The material also makes several comparisons to human intelligence, and while it is obvious that humans are different from language models we do not really understand the emergence of all the things that are claimed to be "impossible" for the machine to have in humans (consciousness, morality, etc), it just so happens we are all human so we all agree we have it. Furthermore, it is not clear to me that something can only be called 'intelligent' if it perfectly mimics humans in every way. This is maybe just human bias to our own experience and risks a "submarines can't swim" debate which is really about language.
Many of these philosophical objections have been questioned by people in the field and more importantly by the rapid progress of the models in tasks they were supposed to be incapable of performing according to philosophical objectors. The last few years, every time somebody claims models "can't do X" a new model is released and lo and behold, X is now easy and solved. (If you read a 6 month old paper of impossible benchmarks, expect 75% to be already solved). In fact, benchmark satuation is a problem now. In other words, the goalposts are having trouble keeping up, despite moving at high speed.

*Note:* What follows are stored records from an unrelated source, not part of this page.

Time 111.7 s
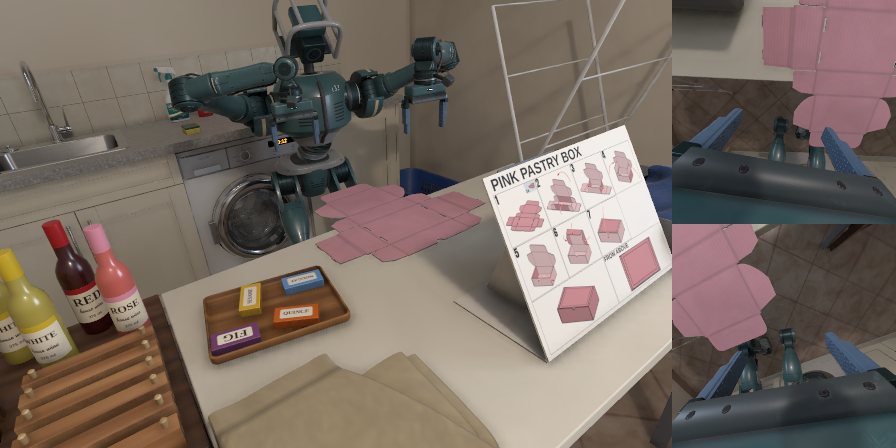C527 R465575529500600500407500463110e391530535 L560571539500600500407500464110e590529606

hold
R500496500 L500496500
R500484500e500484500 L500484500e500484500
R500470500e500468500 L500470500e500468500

I don't think you are doing the general public any service by simply claiming that it is a lot of hype and marketing, these models are really advancing rapidly and nobody really knows where it will end. The philosophical objections seem to be rather weak and are in rapid retreat with every new model, on the other hand the argument in favor of further progress is just "we had progress so far by scaling, if we keep scaling surely we will have more progress" (induction). This is not a strong guarantee of further progress.

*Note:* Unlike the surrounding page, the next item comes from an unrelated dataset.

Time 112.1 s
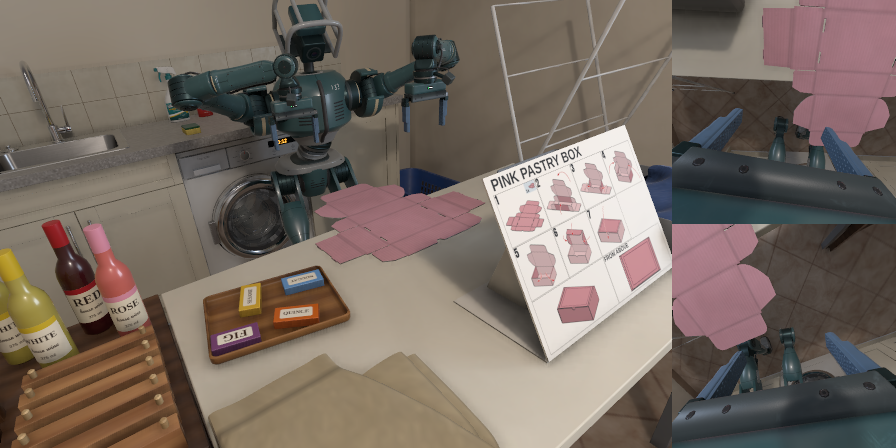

The claim that the labs are 'marketing geniuses" for realising language models as chat instead of autocomplete (which they "really" are according to the text - what does that mean?) also seems a bit silly given the obvious utility of the models is already much higher than 'autocomplete'. This seems to be another instance of the common bias that a model that "just" predicts the next token is not allowed to be as succesful as it clearly is in all kinds of tasks.
I don't think a lot of these opinions are particularly well founded and they probably should not be presented in entry level material as if they are facts.
Edit: just to add a positive note, I do think it is extremely useful to educate people on the reliability problem, which is surely going to lead to lots of problems in the wrong hands.